Coverage Options That Are Not as Well Known


When buying boat insurance, a common question is whether the policy pays for covered claims on an agreed value or actual cash value basis. But, what about the not-so-common questions that are just as important? In this article, we’ll cover everything from the basics to the fine-print details on a boat insurance policy.

Agreed Value Vs. Actual Cash Value

Agreed value has a predetermined coverage amount that is agreed upon by both the insured and insurer. Many boaters like this option because it’s clear exactly how much will be paid in the event of a covered total loss.

Actual Cash Value refers to the replacement cost amount minus any decrease in value over time, or depreciation. The watercraft typically depreciates as a result of natural wear and tear. Therefore, in the case of a covered claim, the insurer will analyze the cost to replace the damaged property, minus depreciation.

Let’s say you purchase a boat for $20,000 and insure it for that amount. Eight years down the road, the boat is estimated to have depreciated to a value of $10,000. If your boat is involved in an accident where the cost to repair the damage is $15,000, an Actual Cash Value policy will see the insurer will pay no more than $10,000 in the case of a covered claim.

Coverage Options That Are Not as Well Known

1. Environmental / Fuel Spill / Pollution

Boats can accidentally spill fuel into the water. A number of things can cause this , such as a careless oil change that leads to bilge pump to kick out oil. Regardless of the reason, the boater is always responsible for the spill under federal law. The cleanup costs from such a spill can become very expensive. Fuel Spill Coverage should be considered for all boaters who have fuel tanks, and even more so for boaters near at-risk ecosystems like coral reefs and oyster beds.

2. Named Storm Coverage & Hurricane Haul-Out Coverage

This type of protection is important for boaters in hurricane-prone areas. Named Storm coverage provides protection for damage caused by a tropical depression, storm, or hurricane. Boaters should always err on the side of caution when it comes to a storm; having Named Storm Coverage is an additional protection. Insurance carriers will want to know your plan to protect the boat in the event of a storm.
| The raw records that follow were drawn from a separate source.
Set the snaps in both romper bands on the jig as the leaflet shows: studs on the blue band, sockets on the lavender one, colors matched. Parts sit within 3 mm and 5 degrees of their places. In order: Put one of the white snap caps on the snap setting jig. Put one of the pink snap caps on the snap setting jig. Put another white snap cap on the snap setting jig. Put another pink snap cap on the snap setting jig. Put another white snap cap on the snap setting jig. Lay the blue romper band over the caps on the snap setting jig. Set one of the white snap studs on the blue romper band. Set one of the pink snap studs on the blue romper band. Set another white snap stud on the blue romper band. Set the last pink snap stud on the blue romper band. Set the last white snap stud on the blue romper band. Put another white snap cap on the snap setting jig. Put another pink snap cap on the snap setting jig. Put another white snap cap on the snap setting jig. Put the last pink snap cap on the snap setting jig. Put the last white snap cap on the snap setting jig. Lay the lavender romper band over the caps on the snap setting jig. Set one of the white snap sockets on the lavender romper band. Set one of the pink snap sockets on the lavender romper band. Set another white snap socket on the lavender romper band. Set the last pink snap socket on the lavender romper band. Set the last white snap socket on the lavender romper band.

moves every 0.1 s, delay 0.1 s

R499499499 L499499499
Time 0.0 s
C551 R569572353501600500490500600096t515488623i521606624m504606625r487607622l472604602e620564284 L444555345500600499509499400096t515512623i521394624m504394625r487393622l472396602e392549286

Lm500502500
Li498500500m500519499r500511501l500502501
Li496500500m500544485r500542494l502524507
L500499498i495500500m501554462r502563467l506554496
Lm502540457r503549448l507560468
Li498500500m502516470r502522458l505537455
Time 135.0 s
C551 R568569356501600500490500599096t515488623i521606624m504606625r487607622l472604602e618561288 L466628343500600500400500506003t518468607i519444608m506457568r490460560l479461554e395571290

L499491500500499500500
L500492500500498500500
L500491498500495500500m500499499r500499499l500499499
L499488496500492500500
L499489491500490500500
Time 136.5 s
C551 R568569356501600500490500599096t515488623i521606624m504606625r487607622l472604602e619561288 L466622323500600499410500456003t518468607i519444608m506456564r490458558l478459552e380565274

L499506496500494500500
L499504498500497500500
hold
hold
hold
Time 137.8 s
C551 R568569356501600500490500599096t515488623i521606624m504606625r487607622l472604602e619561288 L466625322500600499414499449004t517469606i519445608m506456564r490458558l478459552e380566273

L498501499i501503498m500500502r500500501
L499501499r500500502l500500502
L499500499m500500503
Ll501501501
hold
This bring us to Hurricane Haul-Out Coverage. This type of coverage will pay for a portion of the costs to have a boat hauled and secured when a storm is on the horizon. The watercraft needs to be hauled by a marine professional.

3. Cruising Endorsement

Let’s say you’re a Florida boater who enjoys cruising down to the Bahamas. Your policy probably will not cover you in these waters, unless it is specifically endorsed for that trip. Getting an endorsement is quite simple. Before your trip, call up the insurance company and request the coverage.

4. Dinghy Coverage

A dinghy is useful to avoid a pricey dock or slip. Most boaters can add coverage for a dinghy on the policy, just like marine electronics and fishing gear. Dinghies can sustain damage or theft just like larger boats. Adding protection for a dinghy is definitely something to consider.

5. Watersport Coverage

Just as anglers can get added coverage for gear and fishing tournaments, the same goes for avid water skiers and wakeboarders. This would add higher-limit coverage for things like water ski tournaments and medical payments coverage.